Author Peter Drucker’s adage that a business enterprise has two basic functions—marketing and innovation—certainly resonates in the quick-service industry today. Marketing and innovation serve as critical drivers of growth at a time when the limits of cost cutting have been reached. While the innovation function is steady across all chains, marketing strategies vary greatly.

I’ve worked with a broad range of companies and have found a lot of variation in how marketing is defined and what impact it has on the organization and business as a whole. At some quick serves, the marketing function is merely creative services—establishing and maintaining a look and feel throughout the units and in communications. For others, marketing may have responsibility for optimizing and managing the marketing mix of advertising, promotions, or point-of-purchase.

More and more, quick serves are appointing a chief marketing officer and looking to him or her to drive an agenda that, in today’s environment of streamlined business, is expanding to include several more responsibilities than the role traditionally held.

They have responsibilities that extend beyond marketing strategies and programs. In a recent Forbes.com article, David Cooperstein, vice president at Forrester Research, suggested that the CMO’s responsibility “isn’t just aggressive advertising and promotion … The CMO is the one who must connect the dots—the touch points with the customer—to make every experience with the brand consistent and positive.”

Dick Lynch of Popeyes Louisiana Kitchen is a CMO who fulfills such an expansive role. He’s in charge of “unlocking the brand DNA and exploding that into everything the brand does.” He led the chain’s recent repositioning, applying the new Popeyes brand identity across the enterprise. Menu initiatives, new product development, and even the chain’s Louisiana Culinary Heritage Institute, a program to reward top operators, all fall under Lynch’s watch.

Pricing, franchisee relations, service standards, development—many functions that fall outside of a traditional marketing role are areas where CMOs get involved because they impact the customer experience and brand perceptions. Expanding the Popeyes brand into international markets, for example, is yet another of Lynch’s responsibilities at the fast feeder.

They contribute a business mindset, not just marketing. All marketers need to exert strong right-brain thinking in order to drive creative marketing programs, but CMOs also demonstrate proficiency in left-brain skills. They develop a detailed knowledge of the company’s financials, which not only gives them insight into what changes in the marketing mix need to be made in order to drive sales and profits, but also gives them credibility during management and board meetings.

“Having a general breadth of knowledge is important, not just the marketing side,” says Jason Smylie, CMO of Capriotti’s Sandwich Shop.

They are held to a higher level of accountability. Results of particular marketing programs are important performance metrics for all marketing personnel, but as an officer of the corporation, a CMO’s performance is usually measured by same-store sales and profitability. Popeyes’ Lynch says the chain’s weekly business results serve as his report card.
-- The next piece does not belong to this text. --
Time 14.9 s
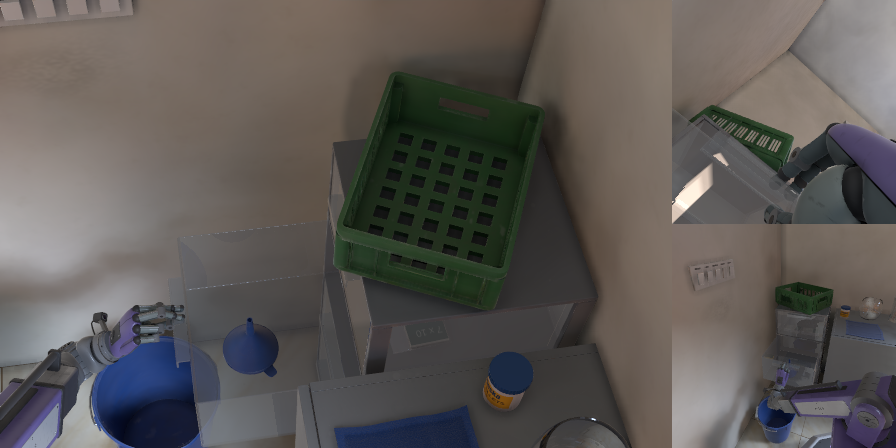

The CMO role is not a position for large chains only. Capriotti’s, for example, is a 60-unit concept. Even though Capriotti’s CMO, Smylie, only has three people on his marketing team, he says he approaches his role “from a strategic mindset, with a focus on measurement and return on investment.” And he works “intimately with the rest of the executive team directing the strategic vision of the company,” playing a lead role in the chain’s plans for nearly 50 percent growth in 2010.

“With the right talent and the right support, a CMO can drive growth and produce results beyond the traditional marketing function.”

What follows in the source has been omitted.